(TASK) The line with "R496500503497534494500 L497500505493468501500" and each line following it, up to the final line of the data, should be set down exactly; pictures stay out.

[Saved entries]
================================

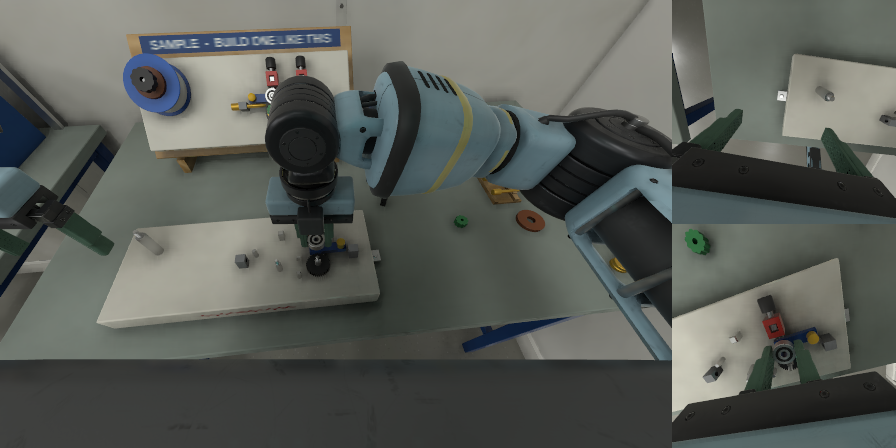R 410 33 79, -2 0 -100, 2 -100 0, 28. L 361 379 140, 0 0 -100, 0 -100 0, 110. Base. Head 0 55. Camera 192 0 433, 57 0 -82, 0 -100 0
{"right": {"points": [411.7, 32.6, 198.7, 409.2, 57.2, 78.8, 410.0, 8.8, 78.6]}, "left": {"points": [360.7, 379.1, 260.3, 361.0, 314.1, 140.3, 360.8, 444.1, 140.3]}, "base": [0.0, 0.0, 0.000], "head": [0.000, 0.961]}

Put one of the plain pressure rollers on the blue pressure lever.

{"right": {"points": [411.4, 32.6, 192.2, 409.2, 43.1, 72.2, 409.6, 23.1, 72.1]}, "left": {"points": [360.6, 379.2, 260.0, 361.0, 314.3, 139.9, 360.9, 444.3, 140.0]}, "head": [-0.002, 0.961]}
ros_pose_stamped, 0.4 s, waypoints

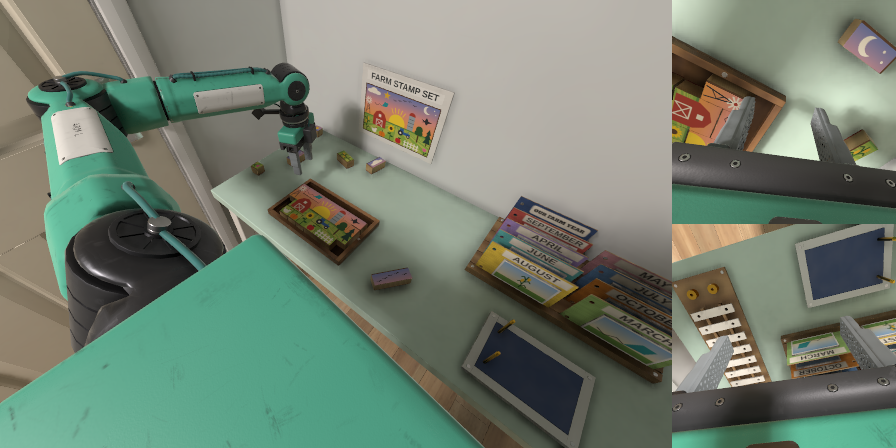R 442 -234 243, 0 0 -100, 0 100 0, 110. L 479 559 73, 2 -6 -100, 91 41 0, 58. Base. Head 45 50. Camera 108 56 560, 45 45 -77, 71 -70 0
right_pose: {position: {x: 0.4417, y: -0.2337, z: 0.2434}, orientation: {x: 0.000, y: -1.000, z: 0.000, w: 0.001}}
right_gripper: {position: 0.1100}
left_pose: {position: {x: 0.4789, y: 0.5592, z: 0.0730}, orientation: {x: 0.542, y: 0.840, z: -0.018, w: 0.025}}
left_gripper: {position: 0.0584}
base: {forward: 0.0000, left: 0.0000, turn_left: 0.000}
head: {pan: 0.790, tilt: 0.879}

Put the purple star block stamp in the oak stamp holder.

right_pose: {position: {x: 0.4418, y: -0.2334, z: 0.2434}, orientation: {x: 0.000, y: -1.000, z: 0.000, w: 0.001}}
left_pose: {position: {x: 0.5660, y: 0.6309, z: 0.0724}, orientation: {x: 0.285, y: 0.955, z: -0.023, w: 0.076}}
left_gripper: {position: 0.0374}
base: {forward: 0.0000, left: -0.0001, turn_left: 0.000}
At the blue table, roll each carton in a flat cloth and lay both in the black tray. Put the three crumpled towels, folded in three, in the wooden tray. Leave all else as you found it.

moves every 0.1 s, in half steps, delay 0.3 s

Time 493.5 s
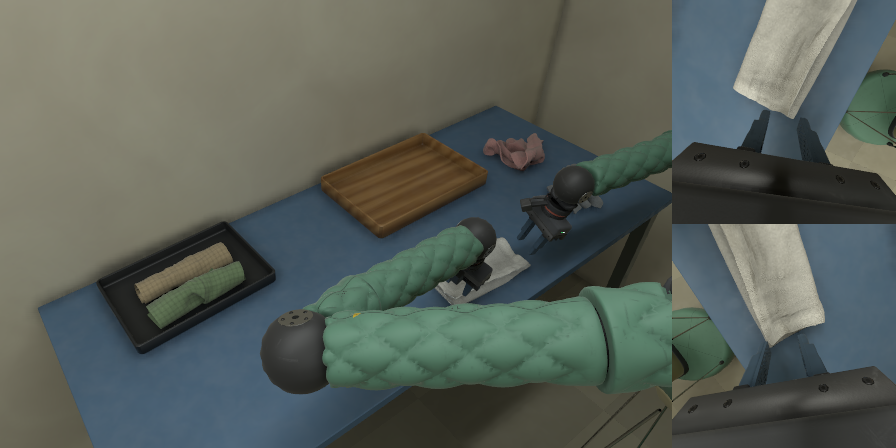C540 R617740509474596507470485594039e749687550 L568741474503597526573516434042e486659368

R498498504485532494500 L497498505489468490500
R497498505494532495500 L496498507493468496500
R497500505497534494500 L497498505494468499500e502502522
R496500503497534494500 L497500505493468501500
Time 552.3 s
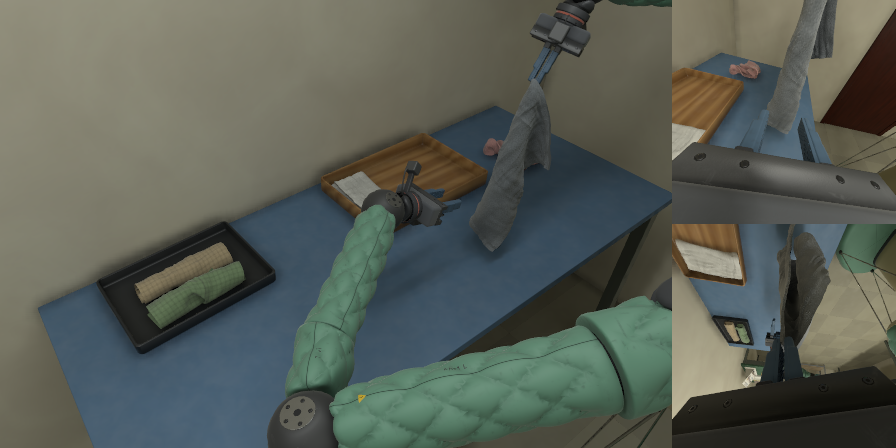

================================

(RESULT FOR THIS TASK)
R496500503497534494500 L497500505493468501500
Time 552.3 s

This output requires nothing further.